My segment tree solution was getting TLE. Here is the solution. Could someone please help in pointing out the error. Thanks in advance.

Solution:https://www.codechef.com/viewsolution/13617713
Concept:http://www.geeksforgeeks.org/sliding-window-maximum-maximum-of-all-subarrays-of-size-k/
Time complexity: O(n)
Space complexity: O(n)(dynamic programming) + O(k) (for dequeue where k is frame size)
I converted this problem to one where we have to find maximum in window of size k along with principle of dynamic programming.
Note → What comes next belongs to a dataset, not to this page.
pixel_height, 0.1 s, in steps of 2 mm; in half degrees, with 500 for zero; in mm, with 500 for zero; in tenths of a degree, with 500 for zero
Main task is you have to generate array containing total one’s in a window. You can see my solution. I got full 100 points.

2 Likes

@pmj642_coder

I think it is wrong because you have not checked the condition when k will be greater than equal to n.Correct me if i am wrong.

This was a great problem. I took the the deque approach after referring to this link. With some minor changes, and a check for k>n, it worked. For some reason though, my sub-task testcases were failing with the deque, so I had to use brute force for n<1000. Here’s my solution.

@devilhector use iterative segment trees recursive calls on such high constraints is not gonna work.
I’ve used the same approach you can view my solution https://www.codechef.com/viewsolution/13613563

https://www.codechef.com/viewsolution/13559652

solve this using priority queue and simple obserations

Thanks

Please check this solution, it doesn’t give the required answer on running!
Used the recursive Segment trees!

I solved this problem by precalculating all the possible answer as there cannot be more than N different answers.

here is my solution.

https://www.codechef.com/viewsolution/13531464
I think it is better Approach !

I did this Question using sliding windows by precompute values and deque to get the maximum value

O(n) solution can be done without deques, using frequency table to get the max. Since values are 0 and 1 only, the max value changes by at most 1.

2 Likes

Here is my solution: https://www.codechef.com/viewsolution/13634699 as same as author solution but I don’t know why my solution got wrong. Please tell me why I got wrong. Thank you.

One question guys!
Is the complexity O(n) for the entire subtask or O(n) for each querie?